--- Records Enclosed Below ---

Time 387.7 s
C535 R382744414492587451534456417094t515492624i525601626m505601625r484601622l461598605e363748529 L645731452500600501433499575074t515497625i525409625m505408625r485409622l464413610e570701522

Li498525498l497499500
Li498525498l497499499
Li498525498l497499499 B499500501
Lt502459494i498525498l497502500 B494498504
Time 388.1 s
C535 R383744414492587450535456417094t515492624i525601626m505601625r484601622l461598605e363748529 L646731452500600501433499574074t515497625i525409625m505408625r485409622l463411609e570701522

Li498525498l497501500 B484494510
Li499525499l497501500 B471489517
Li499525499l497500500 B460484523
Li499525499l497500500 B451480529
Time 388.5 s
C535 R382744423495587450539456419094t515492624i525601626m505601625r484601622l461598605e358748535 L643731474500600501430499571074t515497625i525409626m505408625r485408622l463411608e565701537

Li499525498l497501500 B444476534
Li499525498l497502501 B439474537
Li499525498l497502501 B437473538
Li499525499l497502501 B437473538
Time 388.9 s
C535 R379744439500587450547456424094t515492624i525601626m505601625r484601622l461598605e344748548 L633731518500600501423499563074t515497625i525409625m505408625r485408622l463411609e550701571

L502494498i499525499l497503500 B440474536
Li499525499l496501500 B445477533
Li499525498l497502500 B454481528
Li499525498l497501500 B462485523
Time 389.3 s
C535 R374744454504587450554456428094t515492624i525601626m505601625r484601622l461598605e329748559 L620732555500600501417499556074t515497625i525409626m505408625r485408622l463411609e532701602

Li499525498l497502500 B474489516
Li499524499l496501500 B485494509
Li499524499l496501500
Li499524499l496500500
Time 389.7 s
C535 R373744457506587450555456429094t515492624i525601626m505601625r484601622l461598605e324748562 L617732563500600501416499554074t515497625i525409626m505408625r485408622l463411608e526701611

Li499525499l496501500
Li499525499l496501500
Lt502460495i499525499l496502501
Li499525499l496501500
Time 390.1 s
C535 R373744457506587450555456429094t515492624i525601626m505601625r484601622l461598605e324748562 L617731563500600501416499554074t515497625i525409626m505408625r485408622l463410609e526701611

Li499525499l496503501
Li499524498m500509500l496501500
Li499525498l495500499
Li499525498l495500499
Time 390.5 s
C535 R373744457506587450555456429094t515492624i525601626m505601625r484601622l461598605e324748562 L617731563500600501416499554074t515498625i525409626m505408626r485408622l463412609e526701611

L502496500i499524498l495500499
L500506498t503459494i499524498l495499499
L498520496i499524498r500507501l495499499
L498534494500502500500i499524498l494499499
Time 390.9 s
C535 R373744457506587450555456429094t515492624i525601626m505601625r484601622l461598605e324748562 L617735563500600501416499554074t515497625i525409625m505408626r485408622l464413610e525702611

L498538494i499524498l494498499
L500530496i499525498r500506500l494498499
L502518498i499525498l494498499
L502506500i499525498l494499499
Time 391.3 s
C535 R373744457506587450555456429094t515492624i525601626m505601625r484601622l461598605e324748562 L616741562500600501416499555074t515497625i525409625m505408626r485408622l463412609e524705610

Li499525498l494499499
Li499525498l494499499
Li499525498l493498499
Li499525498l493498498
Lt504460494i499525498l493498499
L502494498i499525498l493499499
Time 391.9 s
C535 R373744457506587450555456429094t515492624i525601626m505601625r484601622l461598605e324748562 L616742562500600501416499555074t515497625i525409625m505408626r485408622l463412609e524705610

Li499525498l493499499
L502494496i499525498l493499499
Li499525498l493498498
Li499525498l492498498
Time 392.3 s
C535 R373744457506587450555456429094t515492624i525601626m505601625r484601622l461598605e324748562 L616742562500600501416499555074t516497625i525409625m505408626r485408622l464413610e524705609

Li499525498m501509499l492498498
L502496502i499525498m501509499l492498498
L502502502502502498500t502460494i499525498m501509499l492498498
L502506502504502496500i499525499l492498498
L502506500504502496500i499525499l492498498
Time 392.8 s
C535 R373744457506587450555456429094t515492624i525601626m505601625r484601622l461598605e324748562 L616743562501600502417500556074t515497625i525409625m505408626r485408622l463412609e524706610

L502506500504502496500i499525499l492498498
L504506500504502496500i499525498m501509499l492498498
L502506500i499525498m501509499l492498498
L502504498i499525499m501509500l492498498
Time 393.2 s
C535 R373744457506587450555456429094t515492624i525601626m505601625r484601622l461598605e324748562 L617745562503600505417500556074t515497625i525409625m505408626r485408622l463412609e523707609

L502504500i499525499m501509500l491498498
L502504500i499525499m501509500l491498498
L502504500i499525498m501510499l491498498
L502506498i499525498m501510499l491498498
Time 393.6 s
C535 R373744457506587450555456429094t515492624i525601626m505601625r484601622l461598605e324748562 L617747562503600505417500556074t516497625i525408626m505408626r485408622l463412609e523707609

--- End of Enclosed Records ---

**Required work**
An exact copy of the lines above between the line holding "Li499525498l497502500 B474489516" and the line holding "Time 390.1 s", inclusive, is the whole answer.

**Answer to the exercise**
Li499525498l497502500 B474489516
Li499524499l496501500 B485494509
Li499524499l496501500
Li499524499l496500500
Time 389.7 s
C535 R373744457506587450555456429094t515492624i525601626m505601625r484601622l461598605e324748562 L617732563500600501416499554074t515497625i525409626m505408625r485408622l463411608e526701611

Li499525499l496501500
Li499525499l496501500
Lt502460495i499525499l496502501
Li499525499l496501500
Time 390.1 s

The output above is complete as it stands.